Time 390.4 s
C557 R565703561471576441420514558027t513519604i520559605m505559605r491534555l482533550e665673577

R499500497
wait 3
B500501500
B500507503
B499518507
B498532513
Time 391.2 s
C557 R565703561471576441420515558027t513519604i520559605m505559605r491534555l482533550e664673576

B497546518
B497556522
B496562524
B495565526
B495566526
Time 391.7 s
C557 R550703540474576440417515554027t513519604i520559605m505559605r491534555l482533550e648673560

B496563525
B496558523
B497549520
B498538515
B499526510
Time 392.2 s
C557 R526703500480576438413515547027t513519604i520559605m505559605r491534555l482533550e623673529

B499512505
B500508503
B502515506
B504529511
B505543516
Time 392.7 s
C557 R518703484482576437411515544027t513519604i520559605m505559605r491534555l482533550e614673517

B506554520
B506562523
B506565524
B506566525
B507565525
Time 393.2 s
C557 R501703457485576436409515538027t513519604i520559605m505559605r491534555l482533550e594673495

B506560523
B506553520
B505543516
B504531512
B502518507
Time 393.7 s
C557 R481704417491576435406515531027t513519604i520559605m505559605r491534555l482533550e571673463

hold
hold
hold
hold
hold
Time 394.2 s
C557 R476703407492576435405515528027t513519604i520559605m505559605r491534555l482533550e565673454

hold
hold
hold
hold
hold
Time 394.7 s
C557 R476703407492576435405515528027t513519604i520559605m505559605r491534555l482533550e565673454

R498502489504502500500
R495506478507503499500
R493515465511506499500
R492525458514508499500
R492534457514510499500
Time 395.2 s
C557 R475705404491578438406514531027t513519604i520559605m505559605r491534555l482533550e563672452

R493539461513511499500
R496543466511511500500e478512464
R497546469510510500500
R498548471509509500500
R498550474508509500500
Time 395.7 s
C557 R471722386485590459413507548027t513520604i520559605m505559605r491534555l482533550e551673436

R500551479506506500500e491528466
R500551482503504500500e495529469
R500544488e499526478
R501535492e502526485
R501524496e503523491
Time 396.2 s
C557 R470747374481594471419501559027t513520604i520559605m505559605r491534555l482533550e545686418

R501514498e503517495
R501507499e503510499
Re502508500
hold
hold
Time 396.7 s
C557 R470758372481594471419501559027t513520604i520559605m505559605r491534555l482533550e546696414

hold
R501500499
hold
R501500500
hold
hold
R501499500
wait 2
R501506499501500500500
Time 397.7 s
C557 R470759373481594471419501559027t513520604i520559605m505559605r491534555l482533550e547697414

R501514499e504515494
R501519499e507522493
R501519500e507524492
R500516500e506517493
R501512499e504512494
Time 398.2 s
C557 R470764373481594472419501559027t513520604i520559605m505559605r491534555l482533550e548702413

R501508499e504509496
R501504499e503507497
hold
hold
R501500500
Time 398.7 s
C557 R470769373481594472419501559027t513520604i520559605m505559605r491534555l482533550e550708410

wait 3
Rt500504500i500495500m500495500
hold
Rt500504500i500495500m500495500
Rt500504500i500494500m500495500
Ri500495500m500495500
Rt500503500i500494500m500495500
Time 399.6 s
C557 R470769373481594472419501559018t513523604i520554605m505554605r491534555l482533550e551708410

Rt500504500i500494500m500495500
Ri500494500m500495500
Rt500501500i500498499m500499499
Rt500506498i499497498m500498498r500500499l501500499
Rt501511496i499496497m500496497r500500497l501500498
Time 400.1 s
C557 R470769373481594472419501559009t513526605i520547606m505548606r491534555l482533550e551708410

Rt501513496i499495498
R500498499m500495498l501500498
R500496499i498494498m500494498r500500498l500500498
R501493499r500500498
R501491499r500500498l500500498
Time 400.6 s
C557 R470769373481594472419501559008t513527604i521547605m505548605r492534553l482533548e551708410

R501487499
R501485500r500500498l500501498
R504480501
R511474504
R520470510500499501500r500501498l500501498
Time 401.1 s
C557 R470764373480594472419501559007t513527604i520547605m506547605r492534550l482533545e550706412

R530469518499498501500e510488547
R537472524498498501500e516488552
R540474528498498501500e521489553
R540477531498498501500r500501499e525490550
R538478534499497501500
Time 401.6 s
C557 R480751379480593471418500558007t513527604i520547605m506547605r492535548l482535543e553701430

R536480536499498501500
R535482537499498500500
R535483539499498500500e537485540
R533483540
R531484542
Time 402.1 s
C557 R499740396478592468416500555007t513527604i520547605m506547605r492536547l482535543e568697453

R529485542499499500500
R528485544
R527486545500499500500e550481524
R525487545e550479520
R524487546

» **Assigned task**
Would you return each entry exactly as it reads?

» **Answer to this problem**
Time 390.4 s
C557 R565703561471576441420514558027t513519604i520559605m505559605r491534555l482533550e665673577

R499500497
wait 3
B500501500
B500507503
B499518507
B498532513
Time 391.2 s
C557 R565703561471576441420515558027t513519604i520559605m505559605r491534555l482533550e664673576

B497546518
B497556522
B496562524
B495565526
B495566526
Time 391.7 s
C557 R550703540474576440417515554027t513519604i520559605m505559605r491534555l482533550e648673560

B496563525
B496558523
B497549520
B498538515
B499526510
Time 392.2 s
C557 R526703500480576438413515547027t513519604i520559605m505559605r491534555l482533550e623673529

B499512505
B500508503
B502515506
B504529511
B505543516
Time 392.7 s
C557 R518703484482576437411515544027t513519604i520559605m505559605r491534555l482533550e614673517

B506554520
B506562523
B506565524
B506566525
B507565525
Time 393.2 s
C557 R501703457485576436409515538027t513519604i520559605m505559605r491534555l482533550e594673495

B506560523
B506553520
B505543516
B504531512
B502518507
Time 393.7 s
C557 R481704417491576435406515531027t513519604i520559605m505559605r491534555l482533550e571673463

hold
hold
hold
hold
hold
Time 394.2 s
C557 R476703407492576435405515528027t513519604i520559605m505559605r491534555l482533550e565673454

hold
hold
hold
hold
hold
Time 394.7 s
C557 R476703407492576435405515528027t513519604i520559605m505559605r491534555l482533550e565673454

R498502489504502500500
R495506478507503499500
R493515465511506499500
R492525458514508499500
R492534457514510499500
Time 395.2 s
C557 R475705404491578438406514531027t513519604i520559605m505559605r491534555l482533550e563672452

R493539461513511499500
R496543466511511500500e478512464
R497546469510510500500
R498548471509509500500
R498550474508509500500
Time 395.7 s
C557 R471722386485590459413507548027t513520604i520559605m505559605r491534555l482533550e551673436

R500551479506506500500e491528466
R500551482503504500500e495529469
R500544488e499526478
R501535492e502526485
R501524496e503523491
Time 396.2 s
C557 R470747374481594471419501559027t513520604i520559605m505559605r491534555l482533550e545686418

R501514498e503517495
R501507499e503510499
Re502508500
hold
hold
Time 396.7 s
C557 R470758372481594471419501559027t513520604i520559605m505559605r491534555l482533550e546696414

hold
R501500499
hold
R501500500
hold
hold
R501499500
wait 2
R501506499501500500500
Time 397.7 s
C557 R470759373481594471419501559027t513520604i520559605m505559605r491534555l482533550e547697414

R501514499e504515494
R501519499e507522493
R501519500e507524492
R500516500e506517493
R501512499e504512494
Time 398.2 s
C557 R470764373481594472419501559027t513520604i520559605m505559605r491534555l482533550e548702413

R501508499e504509496
R501504499e503507497
hold
hold
R501500500
Time 398.7 s
C557 R470769373481594472419501559027t513520604i520559605m505559605r491534555l482533550e550708410

wait 3
Rt500504500i500495500m500495500
hold
Rt500504500i500495500m500495500
Rt500504500i500494500m500495500
Ri500495500m500495500
Rt500503500i500494500m500495500
Time 399.6 s
C557 R470769373481594472419501559018t513523604i520554605m505554605r491534555l482533550e551708410

Rt500504500i500494500m500495500
Ri500494500m500495500
Rt500501500i500498499m500499499
Rt500506498i499497498m500498498r500500499l501500499
Rt501511496i499496497m500496497r500500497l501500498
Time 400.1 s
C557 R470769373481594472419501559009t513526605i520547606m505548606r491534555l482533550e551708410

Rt501513496i499495498
R500498499m500495498l501500498
R500496499i498494498m500494498r500500498l500500498
R501493499r500500498
R501491499r500500498l500500498
Time 400.6 s
C557 R470769373481594472419501559008t513527604i521547605m505548605r492534553l482533548e551708410

R501487499
R501485500r500500498l500501498
R504480501
R511474504
R520470510500499501500r500501498l500501498
Time 401.1 s
C557 R470764373480594472419501559007t513527604i520547605m506547605r492534550l482533545e550706412

R530469518499498501500e510488547
R537472524498498501500e516488552
R540474528498498501500e521489553
R540477531498498501500r500501499e525490550
R538478534499497501500
Time 401.6 s
C557 R480751379480593471418500558007t513527604i520547605m506547605r492535548l482535543e553701430

R536480536499498501500
R535482537499498500500
R535483539499498500500e537485540
R533483540
R531484542
Time 402.1 s
C557 R499740396478592468416500555007t513527604i520547605m506547605r492536547l482535543e568697453

R529485542499499500500
R528485544
R527486545500499500500e550481524
R525487545e550479520
R524487546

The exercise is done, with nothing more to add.